01/30/2022 Weekly Legislative Update

You can make a difference

On Monday, Jan. 31 join us for our first big event of the year via Zoom.
Follow the link at 6 PM central on Monday, January 31st to join the meeting.

  • We will be unveiling the results of our Indivisible NWI survey.
  • We will be talking about what issues are the most important to you as well as the ways that you told us that you want to be involved.
  • Come and learn how you can help us to do more.
  • We will also give you the latest updates.
  • We will talk to you about how you can run for precinct committee person as the filing date comes near.
  • That and so much more, join us.

Saving Democracy begins at the grassroots level–that’s all of us!

Many bills in this session of the Indiana General Assembly are approaching passage and we urge you to contact your representatives and senators about how you want them to vote.
Bills must pass each chamber Monday or Tuesday or they are dead for this session.
Click here to contact your representative and senator. To email, choose ‘send email’ from the menu on the left on the legislator’s page.

Indiana

Please contact your senator to demand he or she vote no. Keep these bills from passing the Senate. These bills have passed out of committee in the Senate and were sent to the Senate floor for a vote.  The deadline for passage is Tuesday, Feb. 1. 

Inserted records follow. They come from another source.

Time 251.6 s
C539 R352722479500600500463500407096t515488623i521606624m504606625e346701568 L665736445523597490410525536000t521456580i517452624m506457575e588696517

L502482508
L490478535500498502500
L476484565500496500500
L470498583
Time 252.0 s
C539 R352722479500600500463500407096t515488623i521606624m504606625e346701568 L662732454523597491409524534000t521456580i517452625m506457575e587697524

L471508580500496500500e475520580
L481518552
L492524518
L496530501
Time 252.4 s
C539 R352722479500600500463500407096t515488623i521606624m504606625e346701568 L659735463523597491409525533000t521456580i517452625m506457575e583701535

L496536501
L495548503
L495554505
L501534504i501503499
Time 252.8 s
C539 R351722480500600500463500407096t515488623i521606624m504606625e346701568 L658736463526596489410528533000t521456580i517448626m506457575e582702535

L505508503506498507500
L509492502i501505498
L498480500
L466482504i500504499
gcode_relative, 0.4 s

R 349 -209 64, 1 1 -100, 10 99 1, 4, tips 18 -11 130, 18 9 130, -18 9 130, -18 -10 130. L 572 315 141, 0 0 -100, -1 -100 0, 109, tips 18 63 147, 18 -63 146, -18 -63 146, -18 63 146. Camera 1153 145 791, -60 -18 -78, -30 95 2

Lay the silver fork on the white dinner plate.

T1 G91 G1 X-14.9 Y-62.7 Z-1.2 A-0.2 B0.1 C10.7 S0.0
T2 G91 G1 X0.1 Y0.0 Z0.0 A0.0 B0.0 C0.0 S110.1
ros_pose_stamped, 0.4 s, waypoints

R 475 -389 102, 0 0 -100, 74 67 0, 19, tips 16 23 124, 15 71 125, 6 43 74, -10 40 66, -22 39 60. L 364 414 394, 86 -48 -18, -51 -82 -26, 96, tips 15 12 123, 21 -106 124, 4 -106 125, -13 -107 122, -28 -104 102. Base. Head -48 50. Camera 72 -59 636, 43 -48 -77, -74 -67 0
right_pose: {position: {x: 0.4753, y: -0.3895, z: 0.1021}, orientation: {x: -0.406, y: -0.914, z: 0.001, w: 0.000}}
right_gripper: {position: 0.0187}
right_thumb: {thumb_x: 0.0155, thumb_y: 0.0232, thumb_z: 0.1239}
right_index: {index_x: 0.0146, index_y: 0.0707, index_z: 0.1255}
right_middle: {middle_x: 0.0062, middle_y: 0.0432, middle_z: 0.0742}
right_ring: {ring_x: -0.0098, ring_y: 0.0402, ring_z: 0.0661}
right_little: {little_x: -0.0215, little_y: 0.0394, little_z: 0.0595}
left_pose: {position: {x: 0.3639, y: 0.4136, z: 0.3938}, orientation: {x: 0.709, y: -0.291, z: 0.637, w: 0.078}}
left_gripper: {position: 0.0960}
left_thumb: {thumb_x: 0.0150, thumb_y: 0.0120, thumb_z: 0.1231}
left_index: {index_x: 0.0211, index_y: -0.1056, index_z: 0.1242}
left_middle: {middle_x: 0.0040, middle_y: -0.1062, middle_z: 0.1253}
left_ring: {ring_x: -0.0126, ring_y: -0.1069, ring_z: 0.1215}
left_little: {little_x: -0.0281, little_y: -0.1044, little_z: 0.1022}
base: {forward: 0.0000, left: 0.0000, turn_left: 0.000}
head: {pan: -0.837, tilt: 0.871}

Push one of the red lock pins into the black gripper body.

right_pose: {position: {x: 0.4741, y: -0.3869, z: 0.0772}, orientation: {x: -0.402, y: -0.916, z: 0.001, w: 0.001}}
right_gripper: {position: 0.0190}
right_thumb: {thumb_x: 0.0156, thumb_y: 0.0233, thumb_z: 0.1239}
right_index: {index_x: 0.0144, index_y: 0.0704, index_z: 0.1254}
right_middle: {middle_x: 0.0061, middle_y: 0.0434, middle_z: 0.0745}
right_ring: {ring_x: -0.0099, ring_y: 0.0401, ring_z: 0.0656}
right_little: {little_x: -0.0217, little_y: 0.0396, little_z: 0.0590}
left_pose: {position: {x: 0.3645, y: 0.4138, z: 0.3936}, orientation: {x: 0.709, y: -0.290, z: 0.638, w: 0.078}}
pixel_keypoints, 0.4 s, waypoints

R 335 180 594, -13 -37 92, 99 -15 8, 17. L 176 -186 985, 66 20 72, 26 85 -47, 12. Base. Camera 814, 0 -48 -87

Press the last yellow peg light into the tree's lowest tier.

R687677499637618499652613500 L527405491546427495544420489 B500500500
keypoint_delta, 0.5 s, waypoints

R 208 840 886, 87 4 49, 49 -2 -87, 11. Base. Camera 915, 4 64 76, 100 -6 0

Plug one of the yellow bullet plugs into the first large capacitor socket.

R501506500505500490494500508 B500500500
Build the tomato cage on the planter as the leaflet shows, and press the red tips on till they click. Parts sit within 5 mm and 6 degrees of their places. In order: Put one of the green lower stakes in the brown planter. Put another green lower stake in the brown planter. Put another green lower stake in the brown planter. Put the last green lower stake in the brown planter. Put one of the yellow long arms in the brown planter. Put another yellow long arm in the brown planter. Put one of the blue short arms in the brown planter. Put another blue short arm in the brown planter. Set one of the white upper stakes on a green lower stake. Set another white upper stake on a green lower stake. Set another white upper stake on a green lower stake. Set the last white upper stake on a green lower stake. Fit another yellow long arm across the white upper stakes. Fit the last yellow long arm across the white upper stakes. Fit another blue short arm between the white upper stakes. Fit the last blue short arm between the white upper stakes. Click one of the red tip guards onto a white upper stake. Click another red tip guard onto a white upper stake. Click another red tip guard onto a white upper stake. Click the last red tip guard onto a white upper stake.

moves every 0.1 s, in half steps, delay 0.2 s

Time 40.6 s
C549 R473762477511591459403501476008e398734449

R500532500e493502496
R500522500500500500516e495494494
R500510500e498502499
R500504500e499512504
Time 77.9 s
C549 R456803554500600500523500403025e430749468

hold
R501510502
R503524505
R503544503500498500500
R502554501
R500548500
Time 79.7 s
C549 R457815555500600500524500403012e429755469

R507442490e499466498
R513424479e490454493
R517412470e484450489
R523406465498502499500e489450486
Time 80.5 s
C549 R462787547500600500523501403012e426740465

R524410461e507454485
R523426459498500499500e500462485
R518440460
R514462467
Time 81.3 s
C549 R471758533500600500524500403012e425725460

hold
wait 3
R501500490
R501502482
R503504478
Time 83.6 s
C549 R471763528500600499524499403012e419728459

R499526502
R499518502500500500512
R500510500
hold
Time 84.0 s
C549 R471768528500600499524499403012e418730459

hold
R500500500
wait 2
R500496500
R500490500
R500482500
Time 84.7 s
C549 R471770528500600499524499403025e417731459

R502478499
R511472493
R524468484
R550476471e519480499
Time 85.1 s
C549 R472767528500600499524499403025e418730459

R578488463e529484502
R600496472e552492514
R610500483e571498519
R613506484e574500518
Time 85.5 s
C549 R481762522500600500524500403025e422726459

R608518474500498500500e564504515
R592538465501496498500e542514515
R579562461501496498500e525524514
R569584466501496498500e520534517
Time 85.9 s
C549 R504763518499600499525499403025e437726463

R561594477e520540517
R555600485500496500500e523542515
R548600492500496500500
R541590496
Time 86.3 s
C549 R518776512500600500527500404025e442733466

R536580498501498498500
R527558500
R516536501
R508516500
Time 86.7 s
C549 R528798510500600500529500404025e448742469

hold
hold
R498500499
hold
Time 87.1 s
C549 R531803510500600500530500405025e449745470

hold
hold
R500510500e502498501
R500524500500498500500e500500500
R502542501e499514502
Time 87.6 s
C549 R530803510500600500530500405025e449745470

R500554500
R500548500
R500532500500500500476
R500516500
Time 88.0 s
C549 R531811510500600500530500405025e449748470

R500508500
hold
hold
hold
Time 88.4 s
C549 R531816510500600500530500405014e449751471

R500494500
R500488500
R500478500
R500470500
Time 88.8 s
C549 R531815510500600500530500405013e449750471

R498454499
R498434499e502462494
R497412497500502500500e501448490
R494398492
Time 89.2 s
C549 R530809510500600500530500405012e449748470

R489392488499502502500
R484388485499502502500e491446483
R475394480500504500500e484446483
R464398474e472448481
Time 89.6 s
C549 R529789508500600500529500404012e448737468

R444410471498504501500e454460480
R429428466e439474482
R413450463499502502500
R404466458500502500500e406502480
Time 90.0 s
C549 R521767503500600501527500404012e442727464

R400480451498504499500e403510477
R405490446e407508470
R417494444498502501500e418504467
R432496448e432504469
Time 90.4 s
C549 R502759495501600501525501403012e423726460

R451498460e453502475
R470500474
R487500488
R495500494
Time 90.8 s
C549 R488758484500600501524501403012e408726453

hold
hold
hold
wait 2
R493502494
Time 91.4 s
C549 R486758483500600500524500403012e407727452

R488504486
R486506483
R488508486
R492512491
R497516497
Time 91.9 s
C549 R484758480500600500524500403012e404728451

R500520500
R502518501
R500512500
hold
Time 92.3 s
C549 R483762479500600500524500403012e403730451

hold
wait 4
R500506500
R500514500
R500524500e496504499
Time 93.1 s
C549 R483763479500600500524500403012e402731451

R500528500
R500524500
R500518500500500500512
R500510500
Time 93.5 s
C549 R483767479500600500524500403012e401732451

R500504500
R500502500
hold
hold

Senate Bill 17 Material harmful to minors

  • All public and school libraries across the state already have a challenge procedure in place when a parent or community member objects to any particular material.
  • This bill would allow parents to skip that process and exposes librarians to a level 6 felony on the charge of providing materials deemed inappropriate by some parents or members of the community. Of course these very materials may be valued by others.
  • Libraries and school curriculum must meet the needs of a broad and diverse student body.
  • This is a chilling bill that will essentially censor great literature, not allowing its presence in schools or libraries under threat of prosecution.
  • It’s a completely unnecessary bill because a process is already in place to address objections to materials provided for children. This is a reasonable process that does not involve prosecuting professionals who are doing the best job they can to provide our kids with a well-rounded education that requires exposure to diverse cultures, histories and people. Books are immensurable helps to meeting that goal.
    Please contact your senator

Senate Bill 356 Teacher matters

  • The bill provides that the governing body of a school corporation may issue an adjunct teacher permit to an individual who meets certain requirements.
  • If the governing body of a school corporation issues an adjunct teacher permit, the school corporation may enter into a contract for employment as a part-time teacher of the school corporation.
  • An employment contract with an adjunct teacher is not subject to a collective bargaining agreement. This bill appears to be a workaround for school corporations to waterdown teacher requirements and hire non certified teachers. They are not required to have any pedagogical training and in fact any training required in this bill is murky. (The Star)
  • This bill also allows school corporations to pay some teachers more than the agreed upon salary, more than other teachers for the same work—a blatent attempt to bust unions. (ISTA).
  • Take action with the Indiana State Teachers Association: https://www.ista-in.org/our-advocacy/ista-advocacy-center.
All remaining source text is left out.